In the heat recovery steam generator unit preferably high pressure steam is produced in a steam turbine, which high pressure steam is converted to power, for example via a generator coupled to the steam turbine.

In an especially preferred embodiment, a portion of the shifted synthesis gas stream, optionally after removal of contaminants, is used for hydrogen manufacture, such as in a Pressure Swing Adsorption (PSA) step. The proportion of the shifted synthesis gas stream used for hydrogen manufacture will generally be less than 15% by volume, preferably approximately 1-10% by volume.
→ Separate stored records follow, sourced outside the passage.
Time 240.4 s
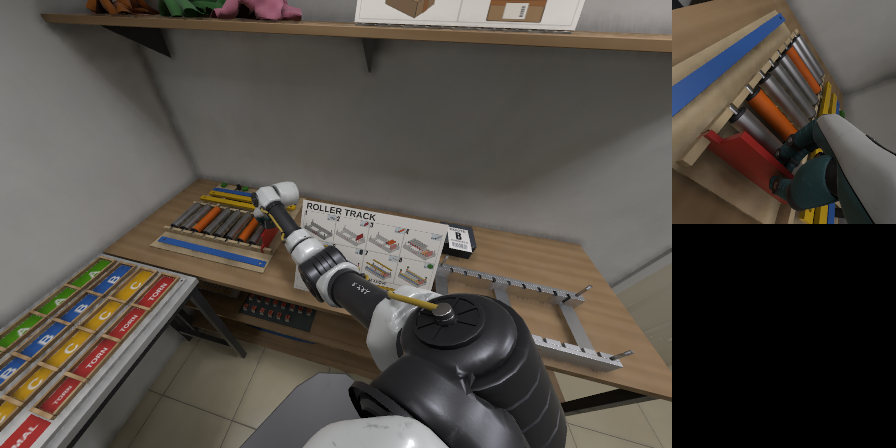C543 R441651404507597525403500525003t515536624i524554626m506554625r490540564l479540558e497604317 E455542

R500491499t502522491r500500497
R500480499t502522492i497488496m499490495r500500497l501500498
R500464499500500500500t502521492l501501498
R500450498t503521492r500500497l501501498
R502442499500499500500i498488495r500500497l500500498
The hydrogen manufactured in this way can then be used as the hydrogen source in hydrocracking of the products of the hydrocarbon synthesis reaction. This arrangement reduces or even eliminates the need for a separate source of hydrogen, e.g. from an external supply, which is otherwise commonly used where available. Thus, the carbonaceous fuel feedstock is able to provide a further reactant required in the overall process of biomass or coal to liquid products conversion, increasing the self-sufficiency of the overall process.
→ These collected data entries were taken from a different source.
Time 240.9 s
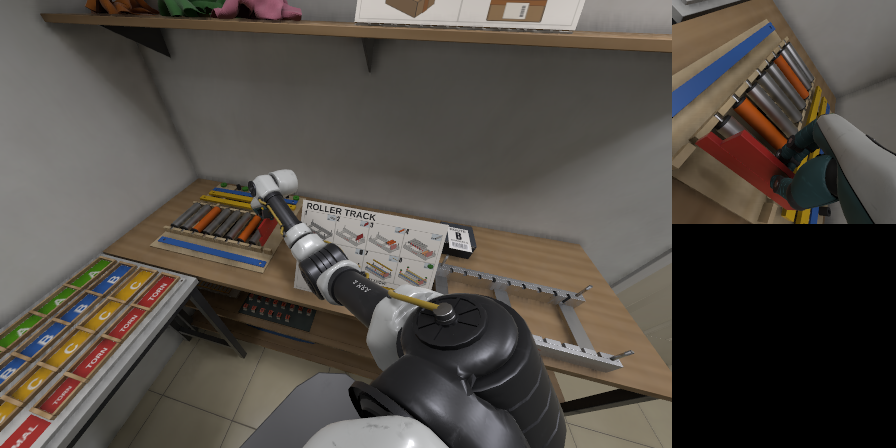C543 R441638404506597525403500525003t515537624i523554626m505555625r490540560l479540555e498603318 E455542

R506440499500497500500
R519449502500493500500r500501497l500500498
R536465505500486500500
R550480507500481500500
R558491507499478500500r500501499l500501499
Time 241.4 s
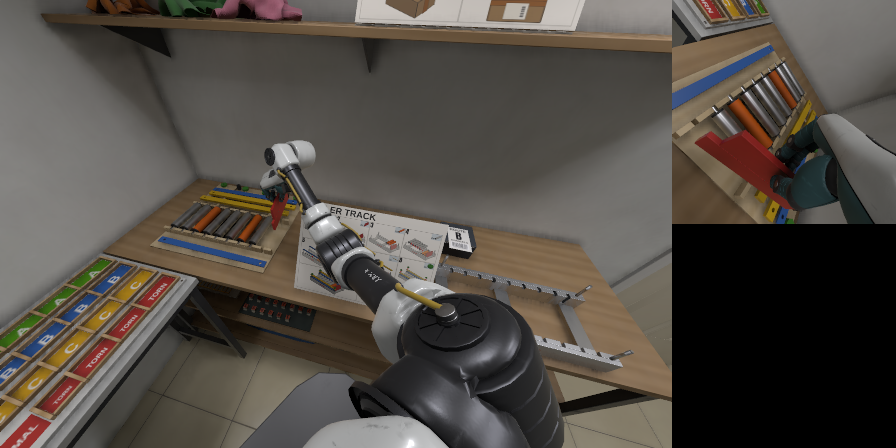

The invention will now be illustrated using the following non-limiting embodiment with reference to the schematic FIGURE.

In the FIGURE, synthesis gas comprising besides the main constituents of CO and H2 also H2S, HCN and COS is led via line 1 to shift reactor 2, where CO is catalytically converted to CO2 in the presence of water. Also, conversion of HCN and COS to respectively NH3 and H2S takes place. The resulting shifted synthesis gas, depleted in HCN and in COS, is optionally washed in scrubber 4 to remove any NH3 formed and led via line 5 to absorber 6. In absorber 6, the synthesis gas depleted in HCN and in COS is contacted with absorbing liquid, thereby transferring H2S and CO2 from the synthesis gas to the absorbing liquid to obtain absorbing liquid rich in H2S and CO2 and semi-purified synthesis gas. The semi-purified synthesis gas leaves absorber 6 via line 7. The absorbing liquid rich in H2S and CO2 is led via line 8 to heater 9, where it is heated. The resulting heated absorbing liquid is de-pressurised in flash vessel 10, thereby obtaining flash gas rich in CO2 and absorbing liquid rich in H2S. The flash gas rich in CO2 is led from vessel 10 via line 11 to be used elsewhere. The absorbing liquid rich in H2S is led via line 12 to regenerator 13, where it is contacting at elevated temperature with a stripping gas, thereby transferring H2S to the stripping gas to obtain regenerated absorbing liquid and stripping gas rich in H2S. The stripping gas rich in H2S is led from regenerator 13 via line 14 to Claus reactor 15. Regenerated absorbing liquid is led back to absorber 6 via line 16. SO2 is supplied to the Claus reactor via line 17. In the Claus reactor, catalytic conversion of H2S and SO2 to elemental sulphur takes place. The elemental sulphur is led from the Claus reactor via line 18. Semi-purified synthesis gas is led from absorber 6 via line 7 to a polishing unit 19, where remaining H2S is converted to elemental sulphur.